El anciano asintió, y de repente sus ojos brillaron con una luz intensa mientras decía:
«¡Así que un discípulo moribundo de mi secta mintió!».
Woowoong.
Un aura que parecía desgarrar los cielos se extendió desde el cuerpo del anciano.
«No creerá nada de lo que diga».
Dado que el moribundo Discípulo del Sendero del Albaricoque había dicho esas palabras, incluso si una Luz Espiritual Original como la del Buda brillara desde la frente de Bu Eunseol, el anciano no le creería.
«¿Estás preparado?».
Ante las palabras del anciano, Bu Eunseol elevó silenciosamente su energía interna.

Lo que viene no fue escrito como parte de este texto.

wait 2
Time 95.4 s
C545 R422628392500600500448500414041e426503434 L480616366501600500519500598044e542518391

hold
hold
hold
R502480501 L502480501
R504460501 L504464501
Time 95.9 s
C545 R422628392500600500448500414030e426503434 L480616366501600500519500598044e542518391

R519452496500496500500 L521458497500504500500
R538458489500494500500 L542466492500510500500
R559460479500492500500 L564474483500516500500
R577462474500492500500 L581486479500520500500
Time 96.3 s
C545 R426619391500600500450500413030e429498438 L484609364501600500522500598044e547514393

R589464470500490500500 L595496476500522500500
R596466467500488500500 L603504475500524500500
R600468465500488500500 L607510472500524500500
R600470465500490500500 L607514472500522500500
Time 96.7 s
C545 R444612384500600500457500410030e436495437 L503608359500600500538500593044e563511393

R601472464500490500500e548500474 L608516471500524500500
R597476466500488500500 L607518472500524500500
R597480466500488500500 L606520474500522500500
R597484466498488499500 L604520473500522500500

No tenía intención de morir mansamente.
Mientras absorbía hasta la última gota de energía verdadera que circulaba en su cuerpo, un tenue resplandor comenzó a emanar de él.
«Tu espíritu es bastante impresionante»,
dijo el anciano riendo entre dientes.
«¡Si puedes bloquear un solo golpe de palma de este anciano, te perdonaré la vida!».
Entonces, sus ojos se abrieron de par en par y rápidamente lanzó un golpe de palma.
La técnica de palma del anciano no era ni rápida ni compleja.
Pero Bu Eunseol no pudo esquivarla.
Era como si una palma gigante descendiera de los cielos.
Este era un rango del que jamás podría escapar, incluso con Velocidad Extrema Sin Sombra.
Al final, justo cuando Bu Eunseol, empuñando su Espada Negra, estaba a punto de contrarrestar el golpe de palma descendente,
«Pfft».
Sangre fresca fluyó de la boca de Bu Eunseol.
Su energía verdadera se vio interrumpida, lo que le impidió usar cualquier arte marcial.
«¡Alto!»
Con una voz baja, numerosas sombras descendieron del aire y bloquearon el camino frente a Bu Eunseol.
Kwoong.
Al bloquear la Palma Domadora de Dragones, una ola de energía se extendió en todas direcciones, y una tormenta que parecía arrasar el mundo entero comenzó a rugir.
¡Whooosh!
Cuando el viento furioso se dispersó, diez hombres vestidos con Túnicas Amarillas se erguieron resueltamente ante los ojos de Bu Eunseol.
«¡Esos hombres son…!»
En el instante en que los vio, Bu Eunseol no podía creer lo que veían sus ojos.
Los diez hombres vestidos con túnicas amarillas llevaban máscaras y sus ojos brillaban intensamente.
Observándolos fijamente, Bu Eunseol supo al instante quiénes eran.
«¿El Escuadrón del Viento y la Nube?»